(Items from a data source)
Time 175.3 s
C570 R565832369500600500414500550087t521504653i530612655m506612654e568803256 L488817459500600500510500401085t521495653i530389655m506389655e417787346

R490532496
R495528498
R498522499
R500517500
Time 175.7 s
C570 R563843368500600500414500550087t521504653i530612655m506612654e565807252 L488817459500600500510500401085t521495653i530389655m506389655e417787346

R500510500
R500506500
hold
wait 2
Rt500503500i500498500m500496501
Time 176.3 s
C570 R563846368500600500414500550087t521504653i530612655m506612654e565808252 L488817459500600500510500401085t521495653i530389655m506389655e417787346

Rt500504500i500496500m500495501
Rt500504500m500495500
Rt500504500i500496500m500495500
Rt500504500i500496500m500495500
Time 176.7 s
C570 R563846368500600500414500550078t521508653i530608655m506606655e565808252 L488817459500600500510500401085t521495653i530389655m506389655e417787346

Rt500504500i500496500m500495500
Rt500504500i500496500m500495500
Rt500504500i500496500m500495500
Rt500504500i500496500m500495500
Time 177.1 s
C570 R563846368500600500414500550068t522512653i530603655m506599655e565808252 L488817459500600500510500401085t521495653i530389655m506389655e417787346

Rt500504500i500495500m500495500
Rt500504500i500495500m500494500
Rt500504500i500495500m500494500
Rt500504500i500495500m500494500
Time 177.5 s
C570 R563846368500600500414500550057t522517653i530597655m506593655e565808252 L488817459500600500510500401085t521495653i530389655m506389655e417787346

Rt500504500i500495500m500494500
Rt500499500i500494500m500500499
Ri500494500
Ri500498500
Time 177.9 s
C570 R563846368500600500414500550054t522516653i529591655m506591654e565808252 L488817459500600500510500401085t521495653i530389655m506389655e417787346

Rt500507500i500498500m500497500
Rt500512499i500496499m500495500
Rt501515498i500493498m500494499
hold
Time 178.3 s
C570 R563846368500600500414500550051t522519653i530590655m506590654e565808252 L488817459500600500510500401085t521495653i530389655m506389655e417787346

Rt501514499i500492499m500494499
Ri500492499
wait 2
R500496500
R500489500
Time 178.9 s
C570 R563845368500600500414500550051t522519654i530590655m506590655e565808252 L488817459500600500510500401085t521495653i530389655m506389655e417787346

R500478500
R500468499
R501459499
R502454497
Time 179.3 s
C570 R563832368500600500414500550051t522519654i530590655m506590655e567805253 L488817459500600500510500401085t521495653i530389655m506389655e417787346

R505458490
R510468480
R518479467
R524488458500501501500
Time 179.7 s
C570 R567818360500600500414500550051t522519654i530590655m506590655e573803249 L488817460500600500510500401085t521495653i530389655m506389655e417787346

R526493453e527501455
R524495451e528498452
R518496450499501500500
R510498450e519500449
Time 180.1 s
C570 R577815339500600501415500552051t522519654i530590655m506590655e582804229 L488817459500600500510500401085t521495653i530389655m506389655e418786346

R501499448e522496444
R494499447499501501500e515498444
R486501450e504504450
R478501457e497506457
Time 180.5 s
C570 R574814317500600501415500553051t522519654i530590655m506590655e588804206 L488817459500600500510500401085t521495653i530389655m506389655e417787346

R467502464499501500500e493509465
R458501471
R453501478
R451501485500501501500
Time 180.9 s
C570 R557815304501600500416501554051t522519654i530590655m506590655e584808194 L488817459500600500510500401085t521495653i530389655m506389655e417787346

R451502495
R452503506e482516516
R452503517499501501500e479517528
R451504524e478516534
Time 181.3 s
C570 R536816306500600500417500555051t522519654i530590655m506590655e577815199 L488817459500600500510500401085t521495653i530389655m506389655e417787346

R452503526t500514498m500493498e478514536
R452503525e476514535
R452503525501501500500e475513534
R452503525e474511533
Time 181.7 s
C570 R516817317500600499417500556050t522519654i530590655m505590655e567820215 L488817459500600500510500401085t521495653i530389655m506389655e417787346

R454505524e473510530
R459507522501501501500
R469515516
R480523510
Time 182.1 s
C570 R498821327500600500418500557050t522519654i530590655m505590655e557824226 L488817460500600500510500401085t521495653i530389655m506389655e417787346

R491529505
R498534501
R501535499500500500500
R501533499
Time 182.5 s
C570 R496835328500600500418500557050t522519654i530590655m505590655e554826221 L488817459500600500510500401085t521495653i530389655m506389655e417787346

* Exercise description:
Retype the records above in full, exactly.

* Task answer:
Time 175.3 s
C570 R565832369500600500414500550087t521504653i530612655m506612654e568803256 L488817459500600500510500401085t521495653i530389655m506389655e417787346

R490532496
R495528498
R498522499
R500517500
Time 175.7 s
C570 R563843368500600500414500550087t521504653i530612655m506612654e565807252 L488817459500600500510500401085t521495653i530389655m506389655e417787346

R500510500
R500506500
hold
wait 2
Rt500503500i500498500m500496501
Time 176.3 s
C570 R563846368500600500414500550087t521504653i530612655m506612654e565808252 L488817459500600500510500401085t521495653i530389655m506389655e417787346

Rt500504500i500496500m500495501
Rt500504500m500495500
Rt500504500i500496500m500495500
Rt500504500i500496500m500495500
Time 176.7 s
C570 R563846368500600500414500550078t521508653i530608655m506606655e565808252 L488817459500600500510500401085t521495653i530389655m506389655e417787346

Rt500504500i500496500m500495500
Rt500504500i500496500m500495500
Rt500504500i500496500m500495500
Rt500504500i500496500m500495500
Time 177.1 s
C570 R563846368500600500414500550068t522512653i530603655m506599655e565808252 L488817459500600500510500401085t521495653i530389655m506389655e417787346

Rt500504500i500495500m500495500
Rt500504500i500495500m500494500
Rt500504500i500495500m500494500
Rt500504500i500495500m500494500
Time 177.5 s
C570 R563846368500600500414500550057t522517653i530597655m506593655e565808252 L488817459500600500510500401085t521495653i530389655m506389655e417787346

Rt500504500i500495500m500494500
Rt500499500i500494500m500500499
Ri500494500
Ri500498500
Time 177.9 s
C570 R563846368500600500414500550054t522516653i529591655m506591654e565808252 L488817459500600500510500401085t521495653i530389655m506389655e417787346

Rt500507500i500498500m500497500
Rt500512499i500496499m500495500
Rt501515498i500493498m500494499
hold
Time 178.3 s
C570 R563846368500600500414500550051t522519653i530590655m506590654e565808252 L488817459500600500510500401085t521495653i530389655m506389655e417787346

Rt501514499i500492499m500494499
Ri500492499
wait 2
R500496500
R500489500
Time 178.9 s
C570 R563845368500600500414500550051t522519654i530590655m506590655e565808252 L488817459500600500510500401085t521495653i530389655m506389655e417787346

R500478500
R500468499
R501459499
R502454497
Time 179.3 s
C570 R563832368500600500414500550051t522519654i530590655m506590655e567805253 L488817459500600500510500401085t521495653i530389655m506389655e417787346

R505458490
R510468480
R518479467
R524488458500501501500
Time 179.7 s
C570 R567818360500600500414500550051t522519654i530590655m506590655e573803249 L488817460500600500510500401085t521495653i530389655m506389655e417787346

R526493453e527501455
R524495451e528498452
R518496450499501500500
R510498450e519500449
Time 180.1 s
C570 R577815339500600501415500552051t522519654i530590655m506590655e582804229 L488817459500600500510500401085t521495653i530389655m506389655e418786346

R501499448e522496444
R494499447499501501500e515498444
R486501450e504504450
R478501457e497506457
Time 180.5 s
C570 R574814317500600501415500553051t522519654i530590655m506590655e588804206 L488817459500600500510500401085t521495653i530389655m506389655e417787346

R467502464499501500500e493509465
R458501471
R453501478
R451501485500501501500
Time 180.9 s
C570 R557815304501600500416501554051t522519654i530590655m506590655e584808194 L488817459500600500510500401085t521495653i530389655m506389655e417787346

R451502495
R452503506e482516516
R452503517499501501500e479517528
R451504524e478516534
Time 181.3 s
C570 R536816306500600500417500555051t522519654i530590655m506590655e577815199 L488817459500600500510500401085t521495653i530389655m506389655e417787346

R452503526t500514498m500493498e478514536
R452503525e476514535
R452503525501501500500e475513534
R452503525e474511533
Time 181.7 s
C570 R516817317500600499417500556050t522519654i530590655m505590655e567820215 L488817459500600500510500401085t521495653i530389655m506389655e417787346

R454505524e473510530
R459507522501501501500
R469515516
R480523510
Time 182.1 s
C570 R498821327500600500418500557050t522519654i530590655m505590655e557824226 L488817460500600500510500401085t521495653i530389655m506389655e417787346

R491529505
R498534501
R501535499500500500500
R501533499
Time 182.5 s
C570 R496835328500600500418500557050t522519654i530590655m505590655e554826221 L488817459500600500510500401085t521495653i530389655m506389655e417787346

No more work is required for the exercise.